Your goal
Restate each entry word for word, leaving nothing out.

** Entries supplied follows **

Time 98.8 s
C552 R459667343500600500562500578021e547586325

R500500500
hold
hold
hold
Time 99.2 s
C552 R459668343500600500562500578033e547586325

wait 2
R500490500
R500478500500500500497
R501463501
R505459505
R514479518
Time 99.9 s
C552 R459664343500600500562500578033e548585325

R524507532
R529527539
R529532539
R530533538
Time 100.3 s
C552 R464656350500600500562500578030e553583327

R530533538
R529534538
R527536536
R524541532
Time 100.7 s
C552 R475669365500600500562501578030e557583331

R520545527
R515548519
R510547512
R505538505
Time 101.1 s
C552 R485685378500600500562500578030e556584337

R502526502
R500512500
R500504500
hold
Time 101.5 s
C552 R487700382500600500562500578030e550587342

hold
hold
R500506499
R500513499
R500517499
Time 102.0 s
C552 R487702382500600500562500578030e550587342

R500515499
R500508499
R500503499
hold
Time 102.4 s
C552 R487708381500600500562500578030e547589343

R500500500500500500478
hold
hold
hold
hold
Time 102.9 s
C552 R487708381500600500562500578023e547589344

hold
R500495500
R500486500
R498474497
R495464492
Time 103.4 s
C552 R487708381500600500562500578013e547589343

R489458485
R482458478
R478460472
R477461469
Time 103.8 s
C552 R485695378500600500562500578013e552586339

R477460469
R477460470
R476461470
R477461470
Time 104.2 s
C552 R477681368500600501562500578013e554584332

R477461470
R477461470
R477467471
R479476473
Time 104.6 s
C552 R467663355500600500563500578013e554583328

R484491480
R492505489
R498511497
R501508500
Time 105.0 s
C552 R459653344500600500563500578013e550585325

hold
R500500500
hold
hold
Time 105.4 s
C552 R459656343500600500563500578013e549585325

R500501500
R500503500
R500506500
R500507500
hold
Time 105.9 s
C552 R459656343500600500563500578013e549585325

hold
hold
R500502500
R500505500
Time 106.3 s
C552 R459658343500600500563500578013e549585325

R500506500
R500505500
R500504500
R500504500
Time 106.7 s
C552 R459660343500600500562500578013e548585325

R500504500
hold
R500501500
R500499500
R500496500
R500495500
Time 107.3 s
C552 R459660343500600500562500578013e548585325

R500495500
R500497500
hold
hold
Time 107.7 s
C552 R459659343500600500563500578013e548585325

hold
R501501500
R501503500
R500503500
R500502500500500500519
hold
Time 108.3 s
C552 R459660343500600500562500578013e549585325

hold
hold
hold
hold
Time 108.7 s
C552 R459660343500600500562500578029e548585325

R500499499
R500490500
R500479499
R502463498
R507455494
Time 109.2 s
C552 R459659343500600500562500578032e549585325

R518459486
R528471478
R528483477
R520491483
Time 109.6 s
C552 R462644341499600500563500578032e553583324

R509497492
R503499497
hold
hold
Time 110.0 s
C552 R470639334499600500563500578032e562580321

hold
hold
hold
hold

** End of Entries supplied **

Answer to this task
Time 98.8 s
C552 R459667343500600500562500578021e547586325

R500500500
hold
hold
hold
Time 99.2 s
C552 R459668343500600500562500578033e547586325

wait 2
R500490500
R500478500500500500497
R501463501
R505459505
R514479518
Time 99.9 s
C552 R459664343500600500562500578033e548585325

R524507532
R529527539
R529532539
R530533538
Time 100.3 s
C552 R464656350500600500562500578030e553583327

R530533538
R529534538
R527536536
R524541532
Time 100.7 s
C552 R475669365500600500562501578030e557583331

R520545527
R515548519
R510547512
R505538505
Time 101.1 s
C552 R485685378500600500562500578030e556584337

R502526502
R500512500
R500504500
hold
Time 101.5 s
C552 R487700382500600500562500578030e550587342

hold
hold
R500506499
R500513499
R500517499
Time 102.0 s
C552 R487702382500600500562500578030e550587342

R500515499
R500508499
R500503499
hold
Time 102.4 s
C552 R487708381500600500562500578030e547589343

R500500500500500500478
hold
hold
hold
hold
Time 102.9 s
C552 R487708381500600500562500578023e547589344

hold
R500495500
R500486500
R498474497
R495464492
Time 103.4 s
C552 R487708381500600500562500578013e547589343

R489458485
R482458478
R478460472
R477461469
Time 103.8 s
C552 R485695378500600500562500578013e552586339

R477460469
R477460470
R476461470
R477461470
Time 104.2 s
C552 R477681368500600501562500578013e554584332

R477461470
R477461470
R477467471
R479476473
Time 104.6 s
C552 R467663355500600500563500578013e554583328

R484491480
R492505489
R498511497
R501508500
Time 105.0 s
C552 R459653344500600500563500578013e550585325

hold
R500500500
hold
hold
Time 105.4 s
C552 R459656343500600500563500578013e549585325

R500501500
R500503500
R500506500
R500507500
hold
Time 105.9 s
C552 R459656343500600500563500578013e549585325

hold
hold
R500502500
R500505500
Time 106.3 s
C552 R459658343500600500563500578013e549585325

R500506500
R500505500
R500504500
R500504500
Time 106.7 s
C552 R459660343500600500562500578013e548585325

R500504500
hold
R500501500
R500499500
R500496500
R500495500
Time 107.3 s
C552 R459660343500600500562500578013e548585325

R500495500
R500497500
hold
hold
Time 107.7 s
C552 R459659343500600500563500578013e548585325

hold
R501501500
R501503500
R500503500
R500502500500500500519
hold
Time 108.3 s
C552 R459660343500600500562500578013e549585325

hold
hold
hold
hold
Time 108.7 s
C552 R459660343500600500562500578029e548585325

R500499499
R500490500
R500479499
R502463498
R507455494
Time 109.2 s
C552 R459659343500600500562500578032e549585325

R518459486
R528471478
R528483477
R520491483
Time 109.6 s
C552 R462644341499600500563500578032e553583324

R509497492
R503499497
hold
hold
Time 110.0 s
C552 R470639334499600500563500578032e562580321

hold
hold
hold
hold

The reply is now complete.